Dans le hall qui mène aux ateliers, des unes encadrées : Le Canard enchaîné, Le Journal du Dimanche, Aujourd’hui en France… Jusqu’à ce printemps, Mop imprimait ces titres pour toute la moitié sud de la France. De ses gros contrats nationaux, il ne lui reste que L’Humanité. Guillaume Riccobono, magnat de l’impression et brillant sabordeur d’entreprises, en a décidé ainsi.
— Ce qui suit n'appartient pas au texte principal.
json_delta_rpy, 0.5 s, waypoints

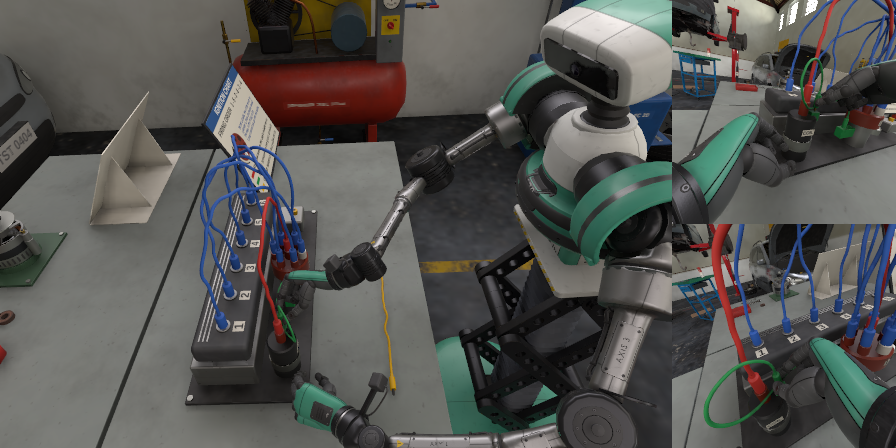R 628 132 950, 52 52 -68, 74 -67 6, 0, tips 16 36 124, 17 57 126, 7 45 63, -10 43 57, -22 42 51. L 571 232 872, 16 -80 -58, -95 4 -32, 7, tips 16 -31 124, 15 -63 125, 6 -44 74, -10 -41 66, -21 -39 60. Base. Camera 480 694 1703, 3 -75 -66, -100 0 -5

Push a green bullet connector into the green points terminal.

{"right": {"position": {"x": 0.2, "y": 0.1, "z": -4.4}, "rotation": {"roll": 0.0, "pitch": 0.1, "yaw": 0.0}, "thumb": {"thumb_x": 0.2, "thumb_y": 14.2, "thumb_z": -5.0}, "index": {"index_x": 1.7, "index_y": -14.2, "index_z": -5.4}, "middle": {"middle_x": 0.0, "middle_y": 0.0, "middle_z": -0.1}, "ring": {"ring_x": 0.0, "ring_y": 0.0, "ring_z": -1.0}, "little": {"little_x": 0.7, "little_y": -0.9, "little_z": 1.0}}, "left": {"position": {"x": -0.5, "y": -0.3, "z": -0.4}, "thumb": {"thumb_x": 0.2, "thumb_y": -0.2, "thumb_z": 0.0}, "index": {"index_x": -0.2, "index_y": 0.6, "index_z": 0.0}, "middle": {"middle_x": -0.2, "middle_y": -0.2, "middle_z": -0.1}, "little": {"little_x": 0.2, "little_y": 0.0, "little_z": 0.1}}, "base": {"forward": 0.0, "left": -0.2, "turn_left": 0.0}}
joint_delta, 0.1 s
Pourquoi nous nous retrouvons chez Mop ? Pour la seconde fois en moins de deux ans, notre imprimerie a mis la clé sous la porte : d’abord Roto Centre, à Orléans, puis le mois dernier Roto Garonne, à Agen, qui tirait L’âge de faire depuis octobre 2019. La faute à la diminution des journaux d’annonces et prospectus publicitaires, à la baisse de tirage de la presse… Mais pas que : dans un contexte de marche forcée vers le numérique, la filière est engagée, avec le soutien de l’État, dans une course à la concentration. Dans ce petit jeu, un nom revient : Riccobono.
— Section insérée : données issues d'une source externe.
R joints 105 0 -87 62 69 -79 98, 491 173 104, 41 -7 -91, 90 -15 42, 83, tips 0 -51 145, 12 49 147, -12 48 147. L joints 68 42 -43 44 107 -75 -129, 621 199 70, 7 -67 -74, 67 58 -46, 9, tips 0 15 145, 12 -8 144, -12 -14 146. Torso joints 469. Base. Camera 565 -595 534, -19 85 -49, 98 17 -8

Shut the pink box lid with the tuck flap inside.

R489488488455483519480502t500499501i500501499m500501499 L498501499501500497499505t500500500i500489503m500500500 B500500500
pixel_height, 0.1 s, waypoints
Lorsque nous avons signé avec Roto Garonne, Riccobono n’en voulait plus, estimant qu’elle n’était pas assez productive. Pour éviter la fermeture, son directeur l’avait rachetée, gardant 21 des 46 salariés. Les repreneurs de Roto Garonne ne nous l’ont jamais très clairement expliqué, mais nous avons compris qu’ils dépendaient eux aussi de Riccobono pour leur trésorerie, et vraisemblablement pour des contrats de sous-traitance. Il faut dire qu’il devient difficile d’exister hors de l’empire de Riccobono Presse Investissement, qui possède une dizaine d’imprimeries en France, et détient des contrats nationaux qu’il transfère d’un « centre de production » à l’autre au gré de ses intérêts.
Une imprimerie coopérative, est-ce possible ?
La faillite venue, Roto Garonne nous a gentiment proposé de nous transférer à Toulouse chez… Riccobono. Un peu échaudés, nous avons préféré prospecter dans notre région. Les rotatives de La Provence, propriété de Bernard Tapie ? Bof ! Midi Print, près de Montpellier ? L’imprimerie appartient à Riccobono. Il y avait donc Mop, à Vitrolles, qui imprime Le Ravi, CQFD, La Marseillaise et L’Humanité. Nous en avions entendu parler en 2017, lorsque les ouvriers avaient démontré, devant le tribunal de commerce, que le prétendu déficit de leur imprimerie était fabriqué par Riccobono, qui aspirait les bénéfices vers sa maison-mère au Luxembourg. À présent, les commerciaux du géant de l’imprimerie prophétisaient à Mop une mort certaine.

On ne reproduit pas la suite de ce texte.